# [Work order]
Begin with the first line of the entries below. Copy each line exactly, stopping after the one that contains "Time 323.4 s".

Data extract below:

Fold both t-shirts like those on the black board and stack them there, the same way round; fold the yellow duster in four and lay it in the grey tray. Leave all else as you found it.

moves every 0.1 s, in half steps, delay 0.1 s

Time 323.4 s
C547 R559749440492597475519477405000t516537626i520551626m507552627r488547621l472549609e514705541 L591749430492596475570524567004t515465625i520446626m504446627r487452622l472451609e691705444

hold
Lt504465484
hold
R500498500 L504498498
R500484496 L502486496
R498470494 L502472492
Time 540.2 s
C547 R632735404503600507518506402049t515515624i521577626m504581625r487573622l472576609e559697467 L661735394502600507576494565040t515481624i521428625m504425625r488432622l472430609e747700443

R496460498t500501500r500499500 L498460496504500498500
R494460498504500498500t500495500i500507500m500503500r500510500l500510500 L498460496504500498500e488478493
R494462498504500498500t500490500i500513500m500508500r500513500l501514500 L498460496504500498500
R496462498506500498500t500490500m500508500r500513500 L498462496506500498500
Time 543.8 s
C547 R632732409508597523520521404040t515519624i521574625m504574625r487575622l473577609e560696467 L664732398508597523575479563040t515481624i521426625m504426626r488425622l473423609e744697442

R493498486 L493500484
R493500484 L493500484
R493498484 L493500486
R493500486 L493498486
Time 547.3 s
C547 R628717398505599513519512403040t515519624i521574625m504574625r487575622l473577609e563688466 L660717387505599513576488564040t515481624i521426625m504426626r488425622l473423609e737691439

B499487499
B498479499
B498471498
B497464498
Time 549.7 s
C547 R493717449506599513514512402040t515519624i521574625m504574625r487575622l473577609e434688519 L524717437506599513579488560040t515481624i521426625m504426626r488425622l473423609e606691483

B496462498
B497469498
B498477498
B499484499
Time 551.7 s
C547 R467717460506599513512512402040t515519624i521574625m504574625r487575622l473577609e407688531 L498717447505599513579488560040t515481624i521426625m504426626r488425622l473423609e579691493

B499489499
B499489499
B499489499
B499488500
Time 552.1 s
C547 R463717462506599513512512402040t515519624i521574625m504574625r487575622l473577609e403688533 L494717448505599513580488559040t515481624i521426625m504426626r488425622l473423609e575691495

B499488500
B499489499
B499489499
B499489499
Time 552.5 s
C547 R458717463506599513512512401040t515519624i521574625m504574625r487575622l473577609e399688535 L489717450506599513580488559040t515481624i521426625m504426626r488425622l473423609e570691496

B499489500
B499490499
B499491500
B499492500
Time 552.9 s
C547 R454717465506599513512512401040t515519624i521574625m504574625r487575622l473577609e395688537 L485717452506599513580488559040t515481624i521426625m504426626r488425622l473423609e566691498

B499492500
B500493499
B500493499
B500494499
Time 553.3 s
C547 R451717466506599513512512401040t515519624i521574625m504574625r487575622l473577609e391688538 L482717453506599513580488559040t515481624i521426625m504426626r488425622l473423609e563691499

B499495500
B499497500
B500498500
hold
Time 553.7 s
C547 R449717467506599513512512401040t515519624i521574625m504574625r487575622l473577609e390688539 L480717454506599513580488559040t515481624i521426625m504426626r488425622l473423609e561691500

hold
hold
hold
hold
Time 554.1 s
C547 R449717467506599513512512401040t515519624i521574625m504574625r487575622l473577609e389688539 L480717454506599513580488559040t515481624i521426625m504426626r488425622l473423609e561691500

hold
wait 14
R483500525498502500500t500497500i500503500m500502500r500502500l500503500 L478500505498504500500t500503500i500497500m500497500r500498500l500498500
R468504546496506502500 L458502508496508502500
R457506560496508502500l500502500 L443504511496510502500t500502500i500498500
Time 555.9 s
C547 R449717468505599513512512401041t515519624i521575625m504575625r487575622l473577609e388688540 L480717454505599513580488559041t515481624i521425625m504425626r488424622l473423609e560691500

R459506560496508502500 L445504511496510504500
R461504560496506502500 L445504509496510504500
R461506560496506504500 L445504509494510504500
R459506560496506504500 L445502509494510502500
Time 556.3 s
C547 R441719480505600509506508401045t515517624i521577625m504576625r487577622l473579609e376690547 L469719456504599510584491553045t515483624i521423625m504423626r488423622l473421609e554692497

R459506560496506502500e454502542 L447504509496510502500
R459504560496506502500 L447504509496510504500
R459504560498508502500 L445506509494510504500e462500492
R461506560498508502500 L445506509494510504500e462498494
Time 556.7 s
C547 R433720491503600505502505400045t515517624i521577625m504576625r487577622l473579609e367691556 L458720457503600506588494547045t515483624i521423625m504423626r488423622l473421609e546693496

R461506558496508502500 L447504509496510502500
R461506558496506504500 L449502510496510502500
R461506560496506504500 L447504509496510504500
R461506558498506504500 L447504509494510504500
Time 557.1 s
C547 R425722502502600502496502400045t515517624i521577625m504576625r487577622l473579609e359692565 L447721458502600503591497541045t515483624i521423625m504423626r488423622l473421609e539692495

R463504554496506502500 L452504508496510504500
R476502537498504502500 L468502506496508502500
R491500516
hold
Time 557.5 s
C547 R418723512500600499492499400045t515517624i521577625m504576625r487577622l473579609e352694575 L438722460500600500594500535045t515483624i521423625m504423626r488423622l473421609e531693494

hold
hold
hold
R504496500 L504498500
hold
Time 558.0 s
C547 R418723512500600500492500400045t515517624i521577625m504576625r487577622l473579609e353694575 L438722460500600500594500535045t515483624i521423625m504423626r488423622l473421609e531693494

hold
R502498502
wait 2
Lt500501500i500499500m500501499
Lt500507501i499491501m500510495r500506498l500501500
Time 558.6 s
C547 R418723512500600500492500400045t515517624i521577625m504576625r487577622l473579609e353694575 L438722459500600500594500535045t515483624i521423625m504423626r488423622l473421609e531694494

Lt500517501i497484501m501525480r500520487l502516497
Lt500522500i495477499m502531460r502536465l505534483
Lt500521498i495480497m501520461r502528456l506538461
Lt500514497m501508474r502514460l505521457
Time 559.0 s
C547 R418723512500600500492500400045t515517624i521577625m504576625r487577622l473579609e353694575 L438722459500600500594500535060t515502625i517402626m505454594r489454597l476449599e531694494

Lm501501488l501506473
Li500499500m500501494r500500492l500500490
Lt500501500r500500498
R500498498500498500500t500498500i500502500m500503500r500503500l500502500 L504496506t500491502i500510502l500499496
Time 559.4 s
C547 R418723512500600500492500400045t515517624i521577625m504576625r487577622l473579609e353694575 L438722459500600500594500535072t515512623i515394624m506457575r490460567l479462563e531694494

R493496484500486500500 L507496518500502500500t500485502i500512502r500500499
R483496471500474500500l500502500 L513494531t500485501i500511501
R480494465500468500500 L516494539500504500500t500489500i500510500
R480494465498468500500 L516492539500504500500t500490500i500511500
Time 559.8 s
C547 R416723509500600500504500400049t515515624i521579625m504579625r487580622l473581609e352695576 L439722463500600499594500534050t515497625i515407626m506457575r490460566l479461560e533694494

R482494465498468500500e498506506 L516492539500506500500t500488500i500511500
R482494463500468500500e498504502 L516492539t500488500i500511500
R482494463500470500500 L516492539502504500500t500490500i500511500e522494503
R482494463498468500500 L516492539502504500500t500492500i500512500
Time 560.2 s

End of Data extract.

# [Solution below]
Fold both t-shirts like those on the black board and stack them there, the same way round; fold the yellow duster in four and lay it in the grey tray. Leave all else as you found it.

moves every 0.1 s, in half steps, delay 0.1 s

Time 323.4 s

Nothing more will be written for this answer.